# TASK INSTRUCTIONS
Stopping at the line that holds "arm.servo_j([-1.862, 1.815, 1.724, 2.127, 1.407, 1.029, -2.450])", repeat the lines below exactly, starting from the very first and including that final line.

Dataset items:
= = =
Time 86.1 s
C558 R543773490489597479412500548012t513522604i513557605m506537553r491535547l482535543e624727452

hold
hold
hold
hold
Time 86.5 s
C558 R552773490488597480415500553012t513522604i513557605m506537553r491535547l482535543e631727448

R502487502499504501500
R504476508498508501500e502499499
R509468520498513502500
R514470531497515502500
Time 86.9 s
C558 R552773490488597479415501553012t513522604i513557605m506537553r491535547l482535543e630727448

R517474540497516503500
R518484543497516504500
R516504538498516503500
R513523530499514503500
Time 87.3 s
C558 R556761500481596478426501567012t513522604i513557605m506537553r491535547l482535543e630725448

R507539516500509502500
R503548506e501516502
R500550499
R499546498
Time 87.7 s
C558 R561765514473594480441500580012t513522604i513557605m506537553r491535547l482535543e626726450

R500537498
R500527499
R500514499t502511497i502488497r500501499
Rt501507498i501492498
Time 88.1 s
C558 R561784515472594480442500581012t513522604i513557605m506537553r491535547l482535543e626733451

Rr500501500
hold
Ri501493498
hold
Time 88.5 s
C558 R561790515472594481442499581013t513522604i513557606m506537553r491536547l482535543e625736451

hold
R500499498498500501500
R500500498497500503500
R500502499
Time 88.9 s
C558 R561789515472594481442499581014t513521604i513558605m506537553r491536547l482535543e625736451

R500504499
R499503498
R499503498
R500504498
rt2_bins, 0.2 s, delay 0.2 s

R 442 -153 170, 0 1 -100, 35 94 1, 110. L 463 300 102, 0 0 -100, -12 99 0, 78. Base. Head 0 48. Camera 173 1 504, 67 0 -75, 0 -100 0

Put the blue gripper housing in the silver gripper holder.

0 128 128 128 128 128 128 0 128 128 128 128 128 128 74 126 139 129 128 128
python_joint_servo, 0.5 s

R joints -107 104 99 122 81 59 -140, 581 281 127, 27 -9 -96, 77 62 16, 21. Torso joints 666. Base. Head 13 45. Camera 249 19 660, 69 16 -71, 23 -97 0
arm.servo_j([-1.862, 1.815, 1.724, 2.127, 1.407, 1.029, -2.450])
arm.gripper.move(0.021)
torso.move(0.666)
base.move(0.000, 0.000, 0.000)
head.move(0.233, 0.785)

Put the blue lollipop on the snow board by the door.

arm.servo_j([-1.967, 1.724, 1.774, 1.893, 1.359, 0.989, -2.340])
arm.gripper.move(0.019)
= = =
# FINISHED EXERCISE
Time 86.1 s
C558 R543773490489597479412500548012t513522604i513557605m506537553r491535547l482535543e624727452

hold
hold
hold
hold
Time 86.5 s
C558 R552773490488597480415500553012t513522604i513557605m506537553r491535547l482535543e631727448

R502487502499504501500
R504476508498508501500e502499499
R509468520498513502500
R514470531497515502500
Time 86.9 s
C558 R552773490488597479415501553012t513522604i513557605m506537553r491535547l482535543e630727448

R517474540497516503500
R518484543497516504500
R516504538498516503500
R513523530499514503500
Time 87.3 s
C558 R556761500481596478426501567012t513522604i513557605m506537553r491535547l482535543e630725448

R507539516500509502500
R503548506e501516502
R500550499
R499546498
Time 87.7 s
C558 R561765514473594480441500580012t513522604i513557605m506537553r491535547l482535543e626726450

R500537498
R500527499
R500514499t502511497i502488497r500501499
Rt501507498i501492498
Time 88.1 s
C558 R561784515472594480442500581012t513522604i513557605m506537553r491535547l482535543e626733451

Rr500501500
hold
Ri501493498
hold
Time 88.5 s
C558 R561790515472594481442499581013t513522604i513557606m506537553r491536547l482535543e625736451

hold
R500499498498500501500
R500500498497500503500
R500502499
Time 88.9 s
C558 R561789515472594481442499581014t513521604i513558605m506537553r491536547l482535543e625736451

R500504499
R499503498
R499503498
R500504498
rt2_bins, 0.2 s, delay 0.2 s

R 442 -153 170, 0 1 -100, 35 94 1, 110. L 463 300 102, 0 0 -100, -12 99 0, 78. Base. Head 0 48. Camera 173 1 504, 67 0 -75, 0 -100 0

Put the blue gripper housing in the silver gripper holder.

0 128 128 128 128 128 128 0 128 128 128 128 128 128 74 126 139 129 128 128
python_joint_servo, 0.5 s

R joints -107 104 99 122 81 59 -140, 581 281 127, 27 -9 -96, 77 62 16, 21. Torso joints 666. Base. Head 13 45. Camera 249 19 660, 69 16 -71, 23 -97 0
arm.servo_j([-1.862, 1.815, 1.724, 2.127, 1.407, 1.029, -2.450])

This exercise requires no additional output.